Special Operations participants should be vetted, interviewed tested, refreshed annually, and mentally / physically fit for duty.  The percentage of the general population in emergency services, that can perform at this level, is small. Think -FBI HRT, Secret Service CAT, Army Rangers, Coast Guard AST swimmers, Air Force PJs, etc.   I would say somewhere in the realm of 3%, in my state, are guys I’d want responsible for my family at a technical incident. Instead team participation and training are used as political poker chips and virtual entitlement programs for the masses. It takes decision makers that have really done the job to empathize with the rescuers and the people being rescued.  The they  will tell you- “Oh I took the class. It was tough. It was hot. I know how it is. . . “ This is not so. The guy that acts like that guy would probably risk more for his next promotion than he would for a child in a raging creek. That’s no the heart of a real Special Operations rescuer. Rather, they strive to be humble, consummate, professionals. Their calling is tradecraft and a source of pride. They are courageous and daring, not recklessly so, but because of the operators next to him, on his team.
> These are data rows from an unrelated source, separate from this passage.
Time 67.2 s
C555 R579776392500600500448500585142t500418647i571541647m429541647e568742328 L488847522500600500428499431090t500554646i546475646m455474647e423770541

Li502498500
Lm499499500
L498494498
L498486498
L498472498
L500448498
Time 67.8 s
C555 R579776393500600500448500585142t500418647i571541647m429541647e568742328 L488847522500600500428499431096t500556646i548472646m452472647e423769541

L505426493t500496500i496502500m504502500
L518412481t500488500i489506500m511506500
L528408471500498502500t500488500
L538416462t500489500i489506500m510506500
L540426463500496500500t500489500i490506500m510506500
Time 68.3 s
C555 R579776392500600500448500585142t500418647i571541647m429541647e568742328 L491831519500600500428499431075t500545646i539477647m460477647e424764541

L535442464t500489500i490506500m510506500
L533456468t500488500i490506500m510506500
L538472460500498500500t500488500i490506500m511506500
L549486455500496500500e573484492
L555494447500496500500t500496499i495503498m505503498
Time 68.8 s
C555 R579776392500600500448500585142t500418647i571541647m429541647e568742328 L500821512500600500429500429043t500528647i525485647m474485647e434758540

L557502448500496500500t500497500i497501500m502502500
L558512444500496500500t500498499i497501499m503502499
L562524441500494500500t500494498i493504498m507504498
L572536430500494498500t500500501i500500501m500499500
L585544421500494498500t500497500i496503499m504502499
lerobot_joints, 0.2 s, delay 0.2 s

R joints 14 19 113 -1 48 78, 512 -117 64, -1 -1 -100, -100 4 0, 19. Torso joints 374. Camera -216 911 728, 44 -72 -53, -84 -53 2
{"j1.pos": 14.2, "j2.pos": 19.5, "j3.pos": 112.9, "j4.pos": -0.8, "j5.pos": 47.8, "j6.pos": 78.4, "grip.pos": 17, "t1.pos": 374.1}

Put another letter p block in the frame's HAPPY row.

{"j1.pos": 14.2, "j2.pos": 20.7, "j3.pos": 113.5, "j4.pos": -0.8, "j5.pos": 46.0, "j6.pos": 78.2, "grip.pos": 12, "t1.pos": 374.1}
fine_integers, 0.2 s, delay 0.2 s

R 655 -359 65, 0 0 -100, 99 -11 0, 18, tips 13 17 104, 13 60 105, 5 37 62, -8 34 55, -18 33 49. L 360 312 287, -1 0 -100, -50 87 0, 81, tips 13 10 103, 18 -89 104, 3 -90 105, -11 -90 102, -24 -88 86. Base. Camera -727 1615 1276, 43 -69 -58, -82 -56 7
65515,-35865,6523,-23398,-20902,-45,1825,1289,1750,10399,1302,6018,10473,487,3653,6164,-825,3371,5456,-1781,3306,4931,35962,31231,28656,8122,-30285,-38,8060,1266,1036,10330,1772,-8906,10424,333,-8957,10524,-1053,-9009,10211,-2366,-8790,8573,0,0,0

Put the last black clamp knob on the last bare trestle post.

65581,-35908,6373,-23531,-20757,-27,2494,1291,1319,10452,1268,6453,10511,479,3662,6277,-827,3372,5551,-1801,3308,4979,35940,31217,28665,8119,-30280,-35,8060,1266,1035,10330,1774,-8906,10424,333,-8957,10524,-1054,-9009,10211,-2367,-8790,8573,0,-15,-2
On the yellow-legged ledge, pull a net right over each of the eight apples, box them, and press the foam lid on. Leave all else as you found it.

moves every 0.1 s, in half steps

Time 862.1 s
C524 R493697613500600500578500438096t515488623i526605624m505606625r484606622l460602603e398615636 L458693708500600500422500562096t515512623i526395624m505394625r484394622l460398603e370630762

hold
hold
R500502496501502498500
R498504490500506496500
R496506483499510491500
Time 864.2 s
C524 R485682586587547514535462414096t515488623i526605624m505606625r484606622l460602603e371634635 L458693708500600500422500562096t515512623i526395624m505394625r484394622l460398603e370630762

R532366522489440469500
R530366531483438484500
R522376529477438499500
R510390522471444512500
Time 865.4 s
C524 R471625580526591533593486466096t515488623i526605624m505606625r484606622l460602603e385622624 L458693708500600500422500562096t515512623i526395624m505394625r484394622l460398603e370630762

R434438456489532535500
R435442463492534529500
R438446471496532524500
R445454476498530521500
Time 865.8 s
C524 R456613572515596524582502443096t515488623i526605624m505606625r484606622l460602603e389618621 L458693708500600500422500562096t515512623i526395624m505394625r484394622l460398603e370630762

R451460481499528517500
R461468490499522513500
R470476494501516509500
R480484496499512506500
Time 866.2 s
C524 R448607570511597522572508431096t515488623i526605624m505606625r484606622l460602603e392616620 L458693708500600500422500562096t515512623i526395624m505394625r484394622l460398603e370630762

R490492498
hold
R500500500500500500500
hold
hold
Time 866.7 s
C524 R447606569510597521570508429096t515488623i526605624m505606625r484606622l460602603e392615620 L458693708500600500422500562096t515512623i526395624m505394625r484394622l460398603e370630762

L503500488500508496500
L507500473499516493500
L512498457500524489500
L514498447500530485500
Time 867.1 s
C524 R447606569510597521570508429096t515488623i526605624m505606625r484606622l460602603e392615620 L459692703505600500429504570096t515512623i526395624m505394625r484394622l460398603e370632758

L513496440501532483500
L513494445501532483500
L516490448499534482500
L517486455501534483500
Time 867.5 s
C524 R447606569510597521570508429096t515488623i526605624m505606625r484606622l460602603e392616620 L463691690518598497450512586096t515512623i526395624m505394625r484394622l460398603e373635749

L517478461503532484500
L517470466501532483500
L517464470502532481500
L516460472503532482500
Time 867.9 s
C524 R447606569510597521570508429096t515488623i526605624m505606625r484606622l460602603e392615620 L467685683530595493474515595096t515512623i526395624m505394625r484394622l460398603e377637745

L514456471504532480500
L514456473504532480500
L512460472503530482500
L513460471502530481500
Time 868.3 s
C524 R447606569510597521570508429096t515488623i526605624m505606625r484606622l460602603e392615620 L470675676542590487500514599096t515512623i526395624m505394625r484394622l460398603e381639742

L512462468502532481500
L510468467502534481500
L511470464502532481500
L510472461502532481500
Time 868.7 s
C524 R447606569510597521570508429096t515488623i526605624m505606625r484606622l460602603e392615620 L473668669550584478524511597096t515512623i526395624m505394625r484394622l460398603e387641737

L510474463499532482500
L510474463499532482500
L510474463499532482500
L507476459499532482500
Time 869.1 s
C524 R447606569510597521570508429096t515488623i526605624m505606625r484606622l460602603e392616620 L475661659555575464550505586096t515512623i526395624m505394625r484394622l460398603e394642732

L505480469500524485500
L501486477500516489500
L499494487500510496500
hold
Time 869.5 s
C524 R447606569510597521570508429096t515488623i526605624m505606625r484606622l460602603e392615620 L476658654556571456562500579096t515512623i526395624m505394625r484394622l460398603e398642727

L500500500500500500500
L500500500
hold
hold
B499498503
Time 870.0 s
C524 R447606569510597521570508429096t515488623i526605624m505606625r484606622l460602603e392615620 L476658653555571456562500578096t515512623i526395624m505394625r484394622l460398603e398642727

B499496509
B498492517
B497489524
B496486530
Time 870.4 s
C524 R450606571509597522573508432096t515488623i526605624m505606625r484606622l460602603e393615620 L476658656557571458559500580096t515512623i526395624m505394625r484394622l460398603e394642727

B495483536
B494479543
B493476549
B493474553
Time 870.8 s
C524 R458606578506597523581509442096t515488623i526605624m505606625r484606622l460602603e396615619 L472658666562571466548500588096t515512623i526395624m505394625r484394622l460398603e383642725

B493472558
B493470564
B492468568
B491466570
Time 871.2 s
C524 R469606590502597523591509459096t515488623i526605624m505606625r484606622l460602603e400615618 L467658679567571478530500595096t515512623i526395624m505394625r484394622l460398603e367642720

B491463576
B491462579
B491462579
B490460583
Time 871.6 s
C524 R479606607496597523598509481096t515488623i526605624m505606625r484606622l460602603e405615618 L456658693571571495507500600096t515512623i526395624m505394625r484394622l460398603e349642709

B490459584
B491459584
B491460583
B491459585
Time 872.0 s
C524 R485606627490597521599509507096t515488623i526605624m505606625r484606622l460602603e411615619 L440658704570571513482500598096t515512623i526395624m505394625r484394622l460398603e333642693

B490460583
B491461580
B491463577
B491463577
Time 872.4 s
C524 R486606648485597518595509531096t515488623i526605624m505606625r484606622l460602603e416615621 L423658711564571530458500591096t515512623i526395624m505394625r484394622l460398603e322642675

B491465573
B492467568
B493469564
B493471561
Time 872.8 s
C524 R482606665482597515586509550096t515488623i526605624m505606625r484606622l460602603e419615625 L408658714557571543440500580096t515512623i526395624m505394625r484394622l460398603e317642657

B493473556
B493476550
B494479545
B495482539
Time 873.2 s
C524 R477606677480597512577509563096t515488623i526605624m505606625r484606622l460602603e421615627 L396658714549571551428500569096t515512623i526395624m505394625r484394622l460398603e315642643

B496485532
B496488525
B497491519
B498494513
Their confidence comes from years of training and experience and the knowledge that the guy next to him would risk all and do all for the team and the people we serve.

Highline Operations The last one was long, but perhaps touches all of us in this field. It is important to use the knowledge and critical thinking responsibly. You will encounter closed minds and we are obligated to honor SOPs / SOGs within our teams and departments. In closing I would like to reiterate: do not accept old ways and the status quo blindly. Take courses, books, instructors, and check the facts. Conduct equipment trials and firehouse experiments. Try new methods and put the issues in the spotlight. Continue to ask why- just do it in the right way. Quietly and humbly enjoy the wins. Take your losses on the chin and sleep well knowing that you know the answer from firsthand experience.